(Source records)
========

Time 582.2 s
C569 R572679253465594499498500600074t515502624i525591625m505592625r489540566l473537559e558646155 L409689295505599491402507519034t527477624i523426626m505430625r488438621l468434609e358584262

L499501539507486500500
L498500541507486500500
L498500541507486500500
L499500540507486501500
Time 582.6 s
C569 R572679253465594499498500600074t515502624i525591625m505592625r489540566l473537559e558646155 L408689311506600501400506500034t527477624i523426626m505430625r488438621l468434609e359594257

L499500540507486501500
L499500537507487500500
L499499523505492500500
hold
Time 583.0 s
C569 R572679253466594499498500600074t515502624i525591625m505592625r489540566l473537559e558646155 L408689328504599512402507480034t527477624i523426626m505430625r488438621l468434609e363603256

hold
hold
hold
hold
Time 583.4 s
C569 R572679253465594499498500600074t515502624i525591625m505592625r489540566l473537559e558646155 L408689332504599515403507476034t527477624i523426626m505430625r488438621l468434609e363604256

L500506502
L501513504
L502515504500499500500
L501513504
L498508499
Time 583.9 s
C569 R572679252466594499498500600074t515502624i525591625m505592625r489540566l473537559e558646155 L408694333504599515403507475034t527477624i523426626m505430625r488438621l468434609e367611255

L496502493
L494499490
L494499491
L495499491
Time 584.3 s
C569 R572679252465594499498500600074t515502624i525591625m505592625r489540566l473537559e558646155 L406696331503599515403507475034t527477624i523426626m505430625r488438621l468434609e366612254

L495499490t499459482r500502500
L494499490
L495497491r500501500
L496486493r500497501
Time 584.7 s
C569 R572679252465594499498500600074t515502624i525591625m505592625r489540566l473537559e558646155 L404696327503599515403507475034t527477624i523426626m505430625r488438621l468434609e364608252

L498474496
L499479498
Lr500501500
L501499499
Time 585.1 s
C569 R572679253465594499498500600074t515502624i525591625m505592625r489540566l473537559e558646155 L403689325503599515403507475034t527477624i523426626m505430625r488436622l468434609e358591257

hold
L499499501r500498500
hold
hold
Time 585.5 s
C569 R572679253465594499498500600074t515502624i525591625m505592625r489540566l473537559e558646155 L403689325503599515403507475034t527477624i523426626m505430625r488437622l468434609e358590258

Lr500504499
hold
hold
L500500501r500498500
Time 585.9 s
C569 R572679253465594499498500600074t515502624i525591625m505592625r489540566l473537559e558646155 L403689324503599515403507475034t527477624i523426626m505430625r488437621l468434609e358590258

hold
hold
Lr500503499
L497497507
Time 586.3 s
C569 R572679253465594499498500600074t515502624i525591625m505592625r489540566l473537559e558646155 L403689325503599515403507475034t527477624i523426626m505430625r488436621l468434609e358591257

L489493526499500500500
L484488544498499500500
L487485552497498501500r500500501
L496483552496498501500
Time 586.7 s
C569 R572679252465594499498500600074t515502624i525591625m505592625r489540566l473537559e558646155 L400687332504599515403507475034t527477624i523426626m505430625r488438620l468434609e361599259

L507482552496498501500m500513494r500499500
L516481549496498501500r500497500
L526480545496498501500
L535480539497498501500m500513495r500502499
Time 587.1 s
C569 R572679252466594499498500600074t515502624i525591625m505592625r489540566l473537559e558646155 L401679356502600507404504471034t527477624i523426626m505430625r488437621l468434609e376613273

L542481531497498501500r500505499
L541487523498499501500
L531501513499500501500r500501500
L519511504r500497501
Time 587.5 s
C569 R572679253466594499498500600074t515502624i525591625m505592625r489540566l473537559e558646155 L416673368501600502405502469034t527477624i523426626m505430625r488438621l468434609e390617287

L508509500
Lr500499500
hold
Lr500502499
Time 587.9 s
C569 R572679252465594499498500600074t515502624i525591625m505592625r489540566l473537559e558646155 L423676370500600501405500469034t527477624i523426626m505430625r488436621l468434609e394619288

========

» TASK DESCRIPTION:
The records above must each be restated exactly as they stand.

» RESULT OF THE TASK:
Time 582.2 s
C569 R572679253465594499498500600074t515502624i525591625m505592625r489540566l473537559e558646155 L409689295505599491402507519034t527477624i523426626m505430625r488438621l468434609e358584262

L499501539507486500500
L498500541507486500500
L498500541507486500500
L499500540507486501500
Time 582.6 s
C569 R572679253465594499498500600074t515502624i525591625m505592625r489540566l473537559e558646155 L408689311506600501400506500034t527477624i523426626m505430625r488438621l468434609e359594257

L499500540507486501500
L499500537507487500500
L499499523505492500500
hold
Time 583.0 s
C569 R572679253466594499498500600074t515502624i525591625m505592625r489540566l473537559e558646155 L408689328504599512402507480034t527477624i523426626m505430625r488438621l468434609e363603256

hold
hold
hold
hold
Time 583.4 s
C569 R572679253465594499498500600074t515502624i525591625m505592625r489540566l473537559e558646155 L408689332504599515403507476034t527477624i523426626m505430625r488438621l468434609e363604256

L500506502
L501513504
L502515504500499500500
L501513504
L498508499
Time 583.9 s
C569 R572679252466594499498500600074t515502624i525591625m505592625r489540566l473537559e558646155 L408694333504599515403507475034t527477624i523426626m505430625r488438621l468434609e367611255

L496502493
L494499490
L494499491
L495499491
Time 584.3 s
C569 R572679252465594499498500600074t515502624i525591625m505592625r489540566l473537559e558646155 L406696331503599515403507475034t527477624i523426626m505430625r488438621l468434609e366612254

L495499490t499459482r500502500
L494499490
L495497491r500501500
L496486493r500497501
Time 584.7 s
C569 R572679252465594499498500600074t515502624i525591625m505592625r489540566l473537559e558646155 L404696327503599515403507475034t527477624i523426626m505430625r488438621l468434609e364608252

L498474496
L499479498
Lr500501500
L501499499
Time 585.1 s
C569 R572679253465594499498500600074t515502624i525591625m505592625r489540566l473537559e558646155 L403689325503599515403507475034t527477624i523426626m505430625r488436622l468434609e358591257

hold
L499499501r500498500
hold
hold
Time 585.5 s
C569 R572679253465594499498500600074t515502624i525591625m505592625r489540566l473537559e558646155 L403689325503599515403507475034t527477624i523426626m505430625r488437622l468434609e358590258

Lr500504499
hold
hold
L500500501r500498500
Time 585.9 s
C569 R572679253465594499498500600074t515502624i525591625m505592625r489540566l473537559e558646155 L403689324503599515403507475034t527477624i523426626m505430625r488437621l468434609e358590258

hold
hold
Lr500503499
L497497507
Time 586.3 s
C569 R572679253465594499498500600074t515502624i525591625m505592625r489540566l473537559e558646155 L403689325503599515403507475034t527477624i523426626m505430625r488436621l468434609e358591257

L489493526499500500500
L484488544498499500500
L487485552497498501500r500500501
L496483552496498501500
Time 586.7 s
C569 R572679252465594499498500600074t515502624i525591625m505592625r489540566l473537559e558646155 L400687332504599515403507475034t527477624i523426626m505430625r488438620l468434609e361599259

L507482552496498501500m500513494r500499500
L516481549496498501500r500497500
L526480545496498501500
L535480539497498501500m500513495r500502499
Time 587.1 s
C569 R572679252466594499498500600074t515502624i525591625m505592625r489540566l473537559e558646155 L401679356502600507404504471034t527477624i523426626m505430625r488437621l468434609e376613273

L542481531497498501500r500505499
L541487523498499501500
L531501513499500501500r500501500
L519511504r500497501
Time 587.5 s
C569 R572679253466594499498500600074t515502624i525591625m505592625r489540566l473537559e558646155 L416673368501600502405502469034t527477624i523426626m505430625r488438621l468434609e390617287

L508509500
Lr500499500
hold
Lr500502499
Time 587.9 s
C569 R572679252465594499498500600074t515502624i525591625m505592625r489540566l473537559e558646155 L423676370500600501405500469034t527477624i523426626m505430625r488436621l468434609e394619288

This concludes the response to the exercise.